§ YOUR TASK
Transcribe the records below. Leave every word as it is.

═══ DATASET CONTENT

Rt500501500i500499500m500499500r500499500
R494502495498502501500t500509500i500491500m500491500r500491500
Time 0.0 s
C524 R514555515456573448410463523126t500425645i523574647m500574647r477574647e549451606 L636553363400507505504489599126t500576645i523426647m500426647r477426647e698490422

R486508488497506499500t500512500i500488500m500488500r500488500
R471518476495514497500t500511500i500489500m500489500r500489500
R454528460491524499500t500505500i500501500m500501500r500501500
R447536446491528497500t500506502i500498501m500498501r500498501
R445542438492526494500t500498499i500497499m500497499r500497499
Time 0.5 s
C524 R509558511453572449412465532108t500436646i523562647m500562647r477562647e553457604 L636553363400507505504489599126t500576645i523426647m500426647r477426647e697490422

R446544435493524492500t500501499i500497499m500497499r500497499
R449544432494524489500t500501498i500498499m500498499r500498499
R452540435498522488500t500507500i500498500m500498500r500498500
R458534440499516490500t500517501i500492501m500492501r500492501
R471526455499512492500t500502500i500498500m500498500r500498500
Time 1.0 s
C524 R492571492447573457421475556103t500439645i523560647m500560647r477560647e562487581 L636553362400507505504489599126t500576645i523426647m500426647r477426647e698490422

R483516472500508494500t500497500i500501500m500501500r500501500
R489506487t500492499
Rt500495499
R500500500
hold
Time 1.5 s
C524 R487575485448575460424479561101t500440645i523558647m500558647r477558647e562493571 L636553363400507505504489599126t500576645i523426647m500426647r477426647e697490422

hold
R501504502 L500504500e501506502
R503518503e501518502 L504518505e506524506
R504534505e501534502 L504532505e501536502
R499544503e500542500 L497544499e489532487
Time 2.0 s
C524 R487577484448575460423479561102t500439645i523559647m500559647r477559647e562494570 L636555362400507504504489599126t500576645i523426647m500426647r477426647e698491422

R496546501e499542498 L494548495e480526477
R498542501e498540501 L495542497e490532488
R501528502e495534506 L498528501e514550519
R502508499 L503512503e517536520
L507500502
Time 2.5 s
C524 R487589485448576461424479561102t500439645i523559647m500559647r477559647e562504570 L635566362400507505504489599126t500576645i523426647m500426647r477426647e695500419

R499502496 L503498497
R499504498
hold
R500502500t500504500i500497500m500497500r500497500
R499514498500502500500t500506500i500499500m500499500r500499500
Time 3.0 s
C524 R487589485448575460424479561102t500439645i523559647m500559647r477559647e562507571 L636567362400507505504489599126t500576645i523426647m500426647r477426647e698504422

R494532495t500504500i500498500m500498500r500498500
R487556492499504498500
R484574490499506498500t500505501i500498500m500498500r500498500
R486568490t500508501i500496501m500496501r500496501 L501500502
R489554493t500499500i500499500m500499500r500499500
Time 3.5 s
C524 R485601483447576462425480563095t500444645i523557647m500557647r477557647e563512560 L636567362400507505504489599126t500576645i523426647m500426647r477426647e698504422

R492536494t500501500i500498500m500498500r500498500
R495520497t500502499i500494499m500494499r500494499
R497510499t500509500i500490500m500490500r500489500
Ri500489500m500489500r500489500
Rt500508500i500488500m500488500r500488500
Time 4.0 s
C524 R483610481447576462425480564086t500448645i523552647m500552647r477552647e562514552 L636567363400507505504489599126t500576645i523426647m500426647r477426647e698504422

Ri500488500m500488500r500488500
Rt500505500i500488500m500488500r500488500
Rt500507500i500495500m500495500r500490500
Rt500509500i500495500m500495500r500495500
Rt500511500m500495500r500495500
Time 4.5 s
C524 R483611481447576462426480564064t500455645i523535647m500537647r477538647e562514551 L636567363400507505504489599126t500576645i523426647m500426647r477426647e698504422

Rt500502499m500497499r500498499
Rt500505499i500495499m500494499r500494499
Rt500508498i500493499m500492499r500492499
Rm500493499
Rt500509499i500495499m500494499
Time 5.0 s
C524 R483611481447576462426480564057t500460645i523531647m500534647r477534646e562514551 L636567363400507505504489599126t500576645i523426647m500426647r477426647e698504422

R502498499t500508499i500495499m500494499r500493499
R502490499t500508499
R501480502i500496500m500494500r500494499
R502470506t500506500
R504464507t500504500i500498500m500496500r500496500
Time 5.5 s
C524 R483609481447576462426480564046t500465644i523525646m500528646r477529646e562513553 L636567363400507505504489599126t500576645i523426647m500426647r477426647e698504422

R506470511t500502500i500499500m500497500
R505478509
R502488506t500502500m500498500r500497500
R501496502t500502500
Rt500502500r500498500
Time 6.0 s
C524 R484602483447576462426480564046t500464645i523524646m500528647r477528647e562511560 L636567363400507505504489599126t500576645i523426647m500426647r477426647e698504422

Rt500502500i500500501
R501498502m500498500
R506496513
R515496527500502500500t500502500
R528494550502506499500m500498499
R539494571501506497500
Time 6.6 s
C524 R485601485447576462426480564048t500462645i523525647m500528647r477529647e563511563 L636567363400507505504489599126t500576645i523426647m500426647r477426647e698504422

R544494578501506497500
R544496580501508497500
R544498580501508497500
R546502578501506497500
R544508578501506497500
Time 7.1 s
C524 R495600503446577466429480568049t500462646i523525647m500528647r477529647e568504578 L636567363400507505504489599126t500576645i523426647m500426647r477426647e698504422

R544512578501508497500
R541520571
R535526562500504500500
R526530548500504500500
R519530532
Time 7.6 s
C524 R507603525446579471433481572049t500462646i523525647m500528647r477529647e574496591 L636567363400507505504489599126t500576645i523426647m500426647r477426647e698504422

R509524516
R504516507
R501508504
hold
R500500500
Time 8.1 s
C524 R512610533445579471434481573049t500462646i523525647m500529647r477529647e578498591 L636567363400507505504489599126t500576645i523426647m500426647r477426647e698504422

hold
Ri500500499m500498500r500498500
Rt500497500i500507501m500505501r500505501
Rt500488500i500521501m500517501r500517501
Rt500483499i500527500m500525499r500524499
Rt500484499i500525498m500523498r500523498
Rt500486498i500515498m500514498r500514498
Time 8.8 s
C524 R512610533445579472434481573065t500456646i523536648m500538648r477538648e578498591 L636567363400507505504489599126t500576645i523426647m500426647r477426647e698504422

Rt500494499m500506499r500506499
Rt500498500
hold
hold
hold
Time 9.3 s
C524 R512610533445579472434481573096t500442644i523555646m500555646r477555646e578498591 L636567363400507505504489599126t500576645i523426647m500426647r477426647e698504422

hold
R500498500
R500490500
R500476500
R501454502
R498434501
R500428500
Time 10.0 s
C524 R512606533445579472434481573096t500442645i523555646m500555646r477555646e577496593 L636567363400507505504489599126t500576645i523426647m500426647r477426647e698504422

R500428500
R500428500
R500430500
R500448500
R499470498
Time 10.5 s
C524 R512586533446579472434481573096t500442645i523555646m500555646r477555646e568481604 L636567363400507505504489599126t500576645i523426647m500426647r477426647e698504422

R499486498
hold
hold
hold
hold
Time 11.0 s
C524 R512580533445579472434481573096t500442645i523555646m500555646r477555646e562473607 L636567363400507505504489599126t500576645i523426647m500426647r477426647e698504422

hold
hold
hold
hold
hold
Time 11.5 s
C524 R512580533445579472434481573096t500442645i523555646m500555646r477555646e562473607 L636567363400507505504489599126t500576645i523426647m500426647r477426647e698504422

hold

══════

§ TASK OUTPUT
Rt500501500i500499500m500499500r500499500
R494502495498502501500t500509500i500491500m500491500r500491500
Time 0.0 s
C524 R514555515456573448410463523126t500425645i523574647m500574647r477574647e549451606 L636553363400507505504489599126t500576645i523426647m500426647r477426647e698490422

R486508488497506499500t500512500i500488500m500488500r500488500
R471518476495514497500t500511500i500489500m500489500r500489500
R454528460491524499500t500505500i500501500m500501500r500501500
R447536446491528497500t500506502i500498501m500498501r500498501
R445542438492526494500t500498499i500497499m500497499r500497499
Time 0.5 s
C524 R509558511453572449412465532108t500436646i523562647m500562647r477562647e553457604 L636553363400507505504489599126t500576645i523426647m500426647r477426647e697490422

R446544435493524492500t500501499i500497499m500497499r500497499
R449544432494524489500t500501498i500498499m500498499r500498499
R452540435498522488500t500507500i500498500m500498500r500498500
R458534440499516490500t500517501i500492501m500492501r500492501
R471526455499512492500t500502500i500498500m500498500r500498500
Time 1.0 s
C524 R492571492447573457421475556103t500439645i523560647m500560647r477560647e562487581 L636553362400507505504489599126t500576645i523426647m500426647r477426647e698490422

R483516472500508494500t500497500i500501500m500501500r500501500
R489506487t500492499
Rt500495499
R500500500
hold
Time 1.5 s
C524 R487575485448575460424479561101t500440645i523558647m500558647r477558647e562493571 L636553363400507505504489599126t500576645i523426647m500426647r477426647e697490422

hold
R501504502 L500504500e501506502
R503518503e501518502 L504518505e506524506
R504534505e501534502 L504532505e501536502
R499544503e500542500 L497544499e489532487
Time 2.0 s
C524 R487577484448575460423479561102t500439645i523559647m500559647r477559647e562494570 L636555362400507504504489599126t500576645i523426647m500426647r477426647e698491422

R496546501e499542498 L494548495e480526477
R498542501e498540501 L495542497e490532488
R501528502e495534506 L498528501e514550519
R502508499 L503512503e517536520
L507500502
Time 2.5 s
C524 R487589485448576461424479561102t500439645i523559647m500559647r477559647e562504570 L635566362400507505504489599126t500576645i523426647m500426647r477426647e695500419

R499502496 L503498497
R499504498
hold
R500502500t500504500i500497500m500497500r500497500
R499514498500502500500t500506500i500499500m500499500r500499500
Time 3.0 s
C524 R487589485448575460424479561102t500439645i523559647m500559647r477559647e562507571 L636567362400507505504489599126t500576645i523426647m500426647r477426647e698504422

R494532495t500504500i500498500m500498500r500498500
R487556492499504498500
R484574490499506498500t500505501i500498500m500498500r500498500
R486568490t500508501i500496501m500496501r500496501 L501500502
R489554493t500499500i500499500m500499500r500499500
Time 3.5 s
C524 R485601483447576462425480563095t500444645i523557647m500557647r477557647e563512560 L636567362400507505504489599126t500576645i523426647m500426647r477426647e698504422

R492536494t500501500i500498500m500498500r500498500
R495520497t500502499i500494499m500494499r500494499
R497510499t500509500i500490500m500490500r500489500
Ri500489500m500489500r500489500
Rt500508500i500488500m500488500r500488500
Time 4.0 s
C524 R483610481447576462425480564086t500448645i523552647m500552647r477552647e562514552 L636567363400507505504489599126t500576645i523426647m500426647r477426647e698504422

Ri500488500m500488500r500488500
Rt500505500i500488500m500488500r500488500
Rt500507500i500495500m500495500r500490500
Rt500509500i500495500m500495500r500495500
Rt500511500m500495500r500495500
Time 4.5 s
C524 R483611481447576462426480564064t500455645i523535647m500537647r477538647e562514551 L636567363400507505504489599126t500576645i523426647m500426647r477426647e698504422

Rt500502499m500497499r500498499
Rt500505499i500495499m500494499r500494499
Rt500508498i500493499m500492499r500492499
Rm500493499
Rt500509499i500495499m500494499
Time 5.0 s
C524 R483611481447576462426480564057t500460645i523531647m500534647r477534646e562514551 L636567363400507505504489599126t500576645i523426647m500426647r477426647e698504422

R502498499t500508499i500495499m500494499r500493499
R502490499t500508499
R501480502i500496500m500494500r500494499
R502470506t500506500
R504464507t500504500i500498500m500496500r500496500
Time 5.5 s
C524 R483609481447576462426480564046t500465644i523525646m500528646r477529646e562513553 L636567363400507505504489599126t500576645i523426647m500426647r477426647e698504422

R506470511t500502500i500499500m500497500
R505478509
R502488506t500502500m500498500r500497500
R501496502t500502500
Rt500502500r500498500
Time 6.0 s
C524 R484602483447576462426480564046t500464645i523524646m500528647r477528647e562511560 L636567363400507505504489599126t500576645i523426647m500426647r477426647e698504422

Rt500502500i500500501
R501498502m500498500
R506496513
R515496527500502500500t500502500
R528494550502506499500m500498499
R539494571501506497500
Time 6.6 s
C524 R485601485447576462426480564048t500462645i523525647m500528647r477529647e563511563 L636567363400507505504489599126t500576645i523426647m500426647r477426647e698504422

R544494578501506497500
R544496580501508497500
R544498580501508497500
R546502578501506497500
R544508578501506497500
Time 7.1 s
C524 R495600503446577466429480568049t500462646i523525647m500528647r477529647e568504578 L636567363400507505504489599126t500576645i523426647m500426647r477426647e698504422

R544512578501508497500
R541520571
R535526562500504500500
R526530548500504500500
R519530532
Time 7.6 s
C524 R507603525446579471433481572049t500462646i523525647m500528647r477529647e574496591 L636567363400507505504489599126t500576645i523426647m500426647r477426647e698504422

R509524516
R504516507
R501508504
hold
R500500500
Time 8.1 s
C524 R512610533445579471434481573049t500462646i523525647m500529647r477529647e578498591 L636567363400507505504489599126t500576645i523426647m500426647r477426647e698504422

hold
Ri500500499m500498500r500498500
Rt500497500i500507501m500505501r500505501
Rt500488500i500521501m500517501r500517501
Rt500483499i500527500m500525499r500524499
Rt500484499i500525498m500523498r500523498
Rt500486498i500515498m500514498r500514498
Time 8.8 s
C524 R512610533445579472434481573065t500456646i523536648m500538648r477538648e578498591 L636567363400507505504489599126t500576645i523426647m500426647r477426647e698504422

Rt500494499m500506499r500506499
Rt500498500
hold
hold
hold
Time 9.3 s
C524 R512610533445579472434481573096t500442644i523555646m500555646r477555646e578498591 L636567363400507505504489599126t500576645i523426647m500426647r477426647e698504422

hold
R500498500
R500490500
R500476500
R501454502
R498434501
R500428500
Time 10.0 s
C524 R512606533445579472434481573096t500442645i523555646m500555646r477555646e577496593 L636567363400507505504489599126t500576645i523426647m500426647r477426647e698504422

R500428500
R500428500
R500430500
R500448500
R499470498
Time 10.5 s
C524 R512586533446579472434481573096t500442645i523555646m500555646r477555646e568481604 L636567363400507505504489599126t500576645i523426647m500426647r477426647e698504422

R499486498
hold
hold
hold
hold
Time 11.0 s
C524 R512580533445579472434481573096t500442645i523555646m500555646r477555646e562473607 L636567363400507505504489599126t500576645i523426647m500426647r477426647e698504422

hold
hold
hold
hold
hold
Time 11.5 s
C524 R512580533445579472434481573096t500442645i523555646m500555646r477555646e562473607 L636567363400507505504489599126t500576645i523426647m500426647r477426647e698504422

hold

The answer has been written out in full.